At the farm I didn’t write very much.
I brought a couple of books to read, but I didn’t open them.
I stayed up late every night, talking in the quiet hours with Emma and Sarah and Sally, with whomever stayed awake and was chatty. I didn’t rise exceptionally early because my kids are late sleepers and those of them who were not were capable of having a bowl of cereal downstairs with the other early risers.
We saw rainbows more than once at the farm. Once, as the rain begin to chase us, we chased the rainbow’s end. It seemed so perfectly catchable. It was right there – over the hill, landing by the pond, in the trees. Bergen Hawkeye and Uncle Nate raced together and most of us followed after them and we never reached the rainbow but we might as well have.
It’s hard to explain the farm in words entirely, if you’ve never driven down the long wooded driveway.
If you’ve never seen the moon’s full glow and the stars bold shining from the Virginia front yard. If you’ve never dipped into the muddy cold waters of the Pigg River or seen the sun sinking low from the meadow’s perfect vantage point.
This particular farm is about six miles from the dairy farm where my three brothers and I grew up. Country neighbors.
(That’s the willow tree in our front yard after which Piper earned one of her many middle names. A gift to my mother from me, twenty-six years ago in August, as I was leaving home for college, freshman year.)
The other farm, the one we visit every summer (and times in between), is the farm of my framily. There are two houses at this farm. And they’re both all kinds of special to me for a myriad of reasons.
This family (who would become my framily) I met through babysitting. Met them before there were even five children. I was in high school. I started babysitting at their farm before I could even legally drive from one farm to the other. (Unless I was in the farm truck and I called it “farm business” because back then (and maybe now, who knows) you could drive unlicensed vehicles and unlicensed people on farm business. Or so my dad told us kids.) On one such drive from farm to farm, I slid my vehicle right into a giant ditch. Before cell phones I was stuck walking to an acquaintance’s house and using their rotary phone to call my dad. Who offered minimal sympathy and said something like, “You’ll have to wait until I finish plowing this field/milking this cow/planting this corn because I’m not stopping to get you right now.”
Eventually I would live in both of the farm houses at some point in my story. And before actually residing in either, I might as well have lived in both for the long number of hours I logged babysitting at one time or the other every summer from tenth grade until I graduated from college.

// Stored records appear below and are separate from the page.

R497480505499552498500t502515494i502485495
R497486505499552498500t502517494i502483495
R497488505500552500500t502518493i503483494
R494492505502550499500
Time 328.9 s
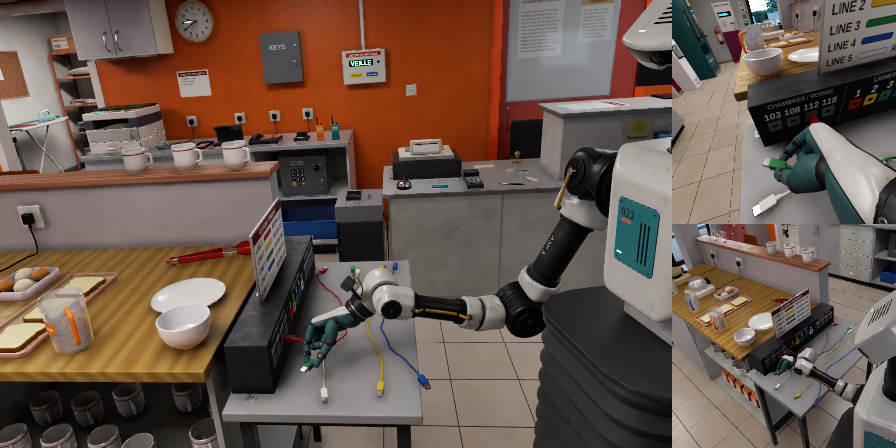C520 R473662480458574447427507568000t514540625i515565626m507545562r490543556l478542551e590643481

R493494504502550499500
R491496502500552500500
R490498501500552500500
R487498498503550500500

For the first nine months or so of marriage, we lived in one farm house, until we saved enough money and headed south to finish school. After a handful of years in North Carolina we trekked it back to the farm to settle down deep for a decade of bringing home babies and kids to the other farm house.
Every single Keigley kid except Otto was first brought home to Gray Mountain Farm. We raised goats – one summer we had about twenty! I started my teaching career there. And left it too. It was a beautiful space to raise babies and make friends and be framily and spread our wings and run wide and walk quiet. It was a good decade in so many ways. (And a hard one too. Jumping from zero children to four children in three years through adoption and birth is a whirlwind of a choice.)

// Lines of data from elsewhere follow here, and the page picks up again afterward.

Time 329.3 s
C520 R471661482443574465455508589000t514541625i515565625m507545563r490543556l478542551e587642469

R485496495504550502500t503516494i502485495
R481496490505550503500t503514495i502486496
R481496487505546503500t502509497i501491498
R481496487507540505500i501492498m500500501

There were concerns for me, that first trip back to the farm after everything shifted. The After in my story’s timeline. Would it be all bitter and no sweet? Would driving down that driveway, driving right into history itself, be too much to bear? Would the wounds sting more in the presence of our tender and unburdened beginnings? What if the ghosts of all that had come before mocked me at every bend in the road?
What a gift, what a breath of lovely and grace and kindness and hope, to discover that the pain wasn’t pain at all. That the ghosts, in fact, did not even exist. The farm has some other life to it, some other sense of rising above and transcending, and even if that sounds too corny to be real, too greeting card, that doesn’t matter to me. Because it’s true. The driveway still makes me feel relief, makes my lungs capacity increase, makes my life feel enough. The good memories dominate. The mountains care for you. Your thoughts and your worries both are safe in the green grass and the blue skies and the big clouds. All the breathing comes slower and steadier.
The farm serves as a metaphor for all sorts of things in my own life, in the lives of my children, in the history of me and my family. Mostly, though, it serves its best purpose of being a safe space. A before and during and after. A throughout.